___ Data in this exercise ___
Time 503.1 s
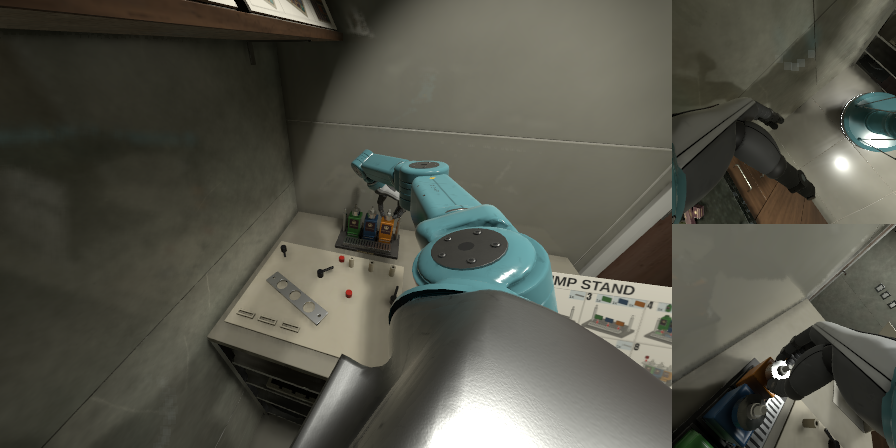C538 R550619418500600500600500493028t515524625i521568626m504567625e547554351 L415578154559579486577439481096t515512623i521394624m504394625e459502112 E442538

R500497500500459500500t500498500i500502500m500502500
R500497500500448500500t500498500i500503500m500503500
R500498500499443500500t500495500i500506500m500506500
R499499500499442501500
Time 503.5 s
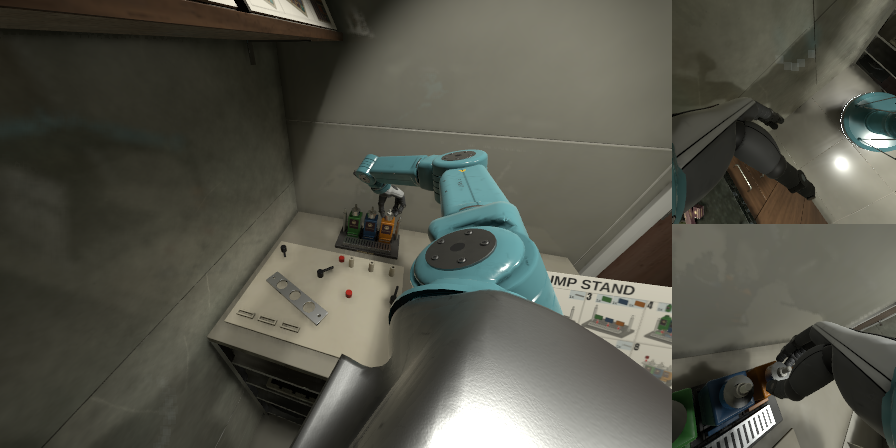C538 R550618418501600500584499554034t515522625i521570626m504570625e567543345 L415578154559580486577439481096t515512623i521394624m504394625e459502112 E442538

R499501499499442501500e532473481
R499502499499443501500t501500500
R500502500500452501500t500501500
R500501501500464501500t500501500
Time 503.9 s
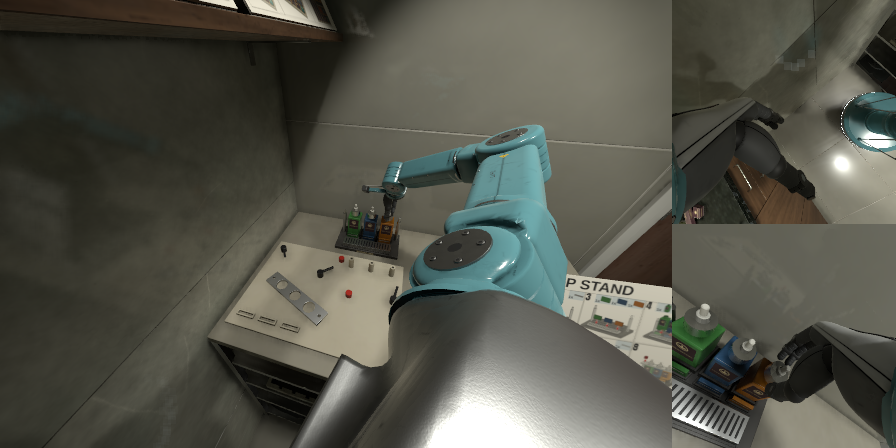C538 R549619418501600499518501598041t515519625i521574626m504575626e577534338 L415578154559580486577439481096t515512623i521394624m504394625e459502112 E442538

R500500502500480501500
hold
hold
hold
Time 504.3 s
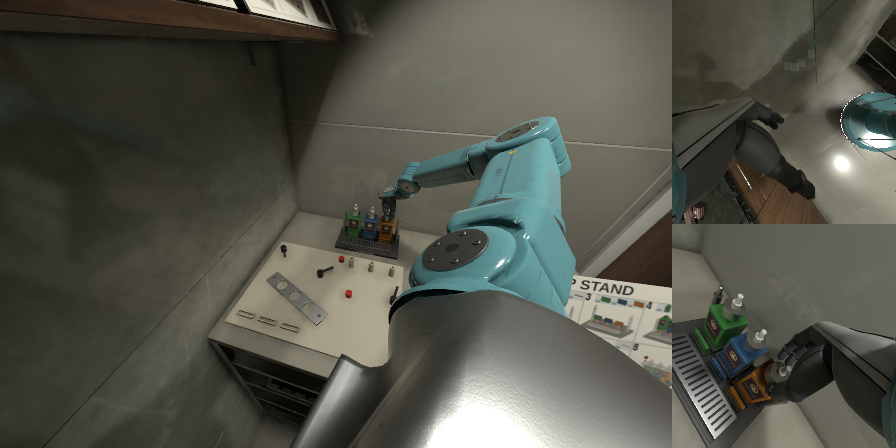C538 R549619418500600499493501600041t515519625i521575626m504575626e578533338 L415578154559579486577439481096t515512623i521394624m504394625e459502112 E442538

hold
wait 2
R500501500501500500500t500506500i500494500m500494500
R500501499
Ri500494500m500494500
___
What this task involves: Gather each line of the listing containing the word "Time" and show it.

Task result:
Time 503.1 s
Time 503.5 s
Time 503.9 s
Time 504.3 s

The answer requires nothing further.